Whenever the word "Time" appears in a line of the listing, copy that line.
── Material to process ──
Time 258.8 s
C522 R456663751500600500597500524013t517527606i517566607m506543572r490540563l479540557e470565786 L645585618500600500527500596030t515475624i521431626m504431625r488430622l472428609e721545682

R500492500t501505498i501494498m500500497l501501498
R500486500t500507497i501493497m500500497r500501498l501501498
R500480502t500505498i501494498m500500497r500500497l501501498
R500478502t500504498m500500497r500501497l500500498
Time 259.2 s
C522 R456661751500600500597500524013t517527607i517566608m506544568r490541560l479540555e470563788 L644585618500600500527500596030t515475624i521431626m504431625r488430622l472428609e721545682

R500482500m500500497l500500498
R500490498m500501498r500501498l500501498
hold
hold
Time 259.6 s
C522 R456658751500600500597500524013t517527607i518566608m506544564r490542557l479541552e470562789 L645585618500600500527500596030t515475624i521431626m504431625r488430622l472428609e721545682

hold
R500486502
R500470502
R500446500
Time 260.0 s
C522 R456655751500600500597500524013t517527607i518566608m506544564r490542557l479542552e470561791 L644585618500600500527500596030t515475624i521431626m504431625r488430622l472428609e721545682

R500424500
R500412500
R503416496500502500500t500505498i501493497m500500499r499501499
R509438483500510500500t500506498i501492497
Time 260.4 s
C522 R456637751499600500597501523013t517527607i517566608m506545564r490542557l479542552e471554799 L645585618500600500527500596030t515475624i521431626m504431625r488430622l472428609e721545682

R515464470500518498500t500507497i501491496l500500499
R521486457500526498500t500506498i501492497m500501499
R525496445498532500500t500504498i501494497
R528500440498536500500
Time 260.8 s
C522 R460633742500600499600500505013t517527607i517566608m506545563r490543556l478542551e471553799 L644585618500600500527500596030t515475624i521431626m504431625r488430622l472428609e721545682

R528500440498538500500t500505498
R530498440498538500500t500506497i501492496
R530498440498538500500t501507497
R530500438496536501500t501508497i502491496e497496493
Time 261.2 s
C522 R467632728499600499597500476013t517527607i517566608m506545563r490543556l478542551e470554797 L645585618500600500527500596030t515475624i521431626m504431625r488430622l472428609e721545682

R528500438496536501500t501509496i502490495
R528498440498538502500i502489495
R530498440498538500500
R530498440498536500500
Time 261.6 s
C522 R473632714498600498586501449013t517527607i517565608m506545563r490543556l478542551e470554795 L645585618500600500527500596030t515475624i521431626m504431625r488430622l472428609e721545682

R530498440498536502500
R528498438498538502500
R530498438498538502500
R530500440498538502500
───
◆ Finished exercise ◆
Time 258.8 s
Time 259.2 s
Time 259.6 s
Time 260.0 s
Time 260.4 s
Time 260.8 s
Time 261.2 s
Time 261.6 s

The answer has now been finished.